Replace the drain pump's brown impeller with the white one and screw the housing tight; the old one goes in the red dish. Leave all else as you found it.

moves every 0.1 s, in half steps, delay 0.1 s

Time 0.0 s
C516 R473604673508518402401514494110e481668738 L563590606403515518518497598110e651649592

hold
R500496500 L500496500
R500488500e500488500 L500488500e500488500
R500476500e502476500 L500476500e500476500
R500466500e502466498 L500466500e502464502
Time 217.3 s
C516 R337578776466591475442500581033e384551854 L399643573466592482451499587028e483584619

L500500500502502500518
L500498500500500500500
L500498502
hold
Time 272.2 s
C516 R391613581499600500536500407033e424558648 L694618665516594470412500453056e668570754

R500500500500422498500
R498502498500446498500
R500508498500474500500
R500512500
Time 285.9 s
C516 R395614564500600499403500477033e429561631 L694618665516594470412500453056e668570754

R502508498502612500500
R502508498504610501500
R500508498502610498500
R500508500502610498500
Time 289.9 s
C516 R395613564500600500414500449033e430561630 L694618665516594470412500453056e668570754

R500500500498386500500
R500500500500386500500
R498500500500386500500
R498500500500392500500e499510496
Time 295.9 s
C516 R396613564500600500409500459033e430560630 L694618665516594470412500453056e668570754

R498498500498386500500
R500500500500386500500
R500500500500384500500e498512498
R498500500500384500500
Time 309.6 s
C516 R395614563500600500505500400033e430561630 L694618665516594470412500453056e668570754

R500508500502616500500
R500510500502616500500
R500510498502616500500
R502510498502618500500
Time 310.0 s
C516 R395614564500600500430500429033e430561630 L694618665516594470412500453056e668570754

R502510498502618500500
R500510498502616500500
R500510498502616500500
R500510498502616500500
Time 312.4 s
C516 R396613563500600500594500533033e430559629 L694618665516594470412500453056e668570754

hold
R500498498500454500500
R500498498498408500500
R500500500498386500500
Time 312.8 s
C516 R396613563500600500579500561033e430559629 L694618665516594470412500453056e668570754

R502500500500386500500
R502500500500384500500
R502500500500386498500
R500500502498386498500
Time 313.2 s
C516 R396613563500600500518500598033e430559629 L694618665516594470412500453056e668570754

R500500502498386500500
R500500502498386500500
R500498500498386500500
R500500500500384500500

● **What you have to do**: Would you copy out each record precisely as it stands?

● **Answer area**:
Replace the drain pump's brown impeller with the white one and screw the housing tight; the old one goes in the red dish. Leave all else as you found it.

moves every 0.1 s, in half steps, delay 0.1 s

Time 0.0 s
C516 R473604673508518402401514494110e481668738 L563590606403515518518497598110e651649592

hold
R500496500 L500496500
R500488500e500488500 L500488500e500488500
R500476500e502476500 L500476500e500476500
R500466500e502466498 L500466500e502464502
Time 217.3 s
C516 R337578776466591475442500581033e384551854 L399643573466592482451499587028e483584619

L500500500502502500518
L500498500500500500500
L500498502
hold
Time 272.2 s
C516 R391613581499600500536500407033e424558648 L694618665516594470412500453056e668570754

R500500500500422498500
R498502498500446498500
R500508498500474500500
R500512500
Time 285.9 s
C516 R395614564500600499403500477033e429561631 L694618665516594470412500453056e668570754

R502508498502612500500
R502508498504610501500
R500508498502610498500
R500508500502610498500
Time 289.9 s
C516 R395613564500600500414500449033e430561630 L694618665516594470412500453056e668570754

R500500500498386500500
R500500500500386500500
R498500500500386500500
R498500500500392500500e499510496
Time 295.9 s
C516 R396613564500600500409500459033e430560630 L694618665516594470412500453056e668570754

R498498500498386500500
R500500500500386500500
R500500500500384500500e498512498
R498500500500384500500
Time 309.6 s
C516 R395614563500600500505500400033e430561630 L694618665516594470412500453056e668570754

R500508500502616500500
R500510500502616500500
R500510498502616500500
R502510498502618500500
Time 310.0 s
C516 R395614564500600500430500429033e430561630 L694618665516594470412500453056e668570754

R502510498502618500500
R500510498502616500500
R500510498502616500500
R500510498502616500500
Time 312.4 s
C516 R396613563500600500594500533033e430559629 L694618665516594470412500453056e668570754

hold
R500498498500454500500
R500498498498408500500
R500500500498386500500
Time 312.8 s
C516 R396613563500600500579500561033e430559629 L694618665516594470412500453056e668570754

R502500500500386500500
R502500500500384500500
R502500500500386498500
R500500502498386498500
Time 313.2 s
C516 R396613563500600500518500598033e430559629 L694618665516594470412500453056e668570754

R500500502498386500500
R500500502498386500500
R500498500498386500500
R500500500500384500500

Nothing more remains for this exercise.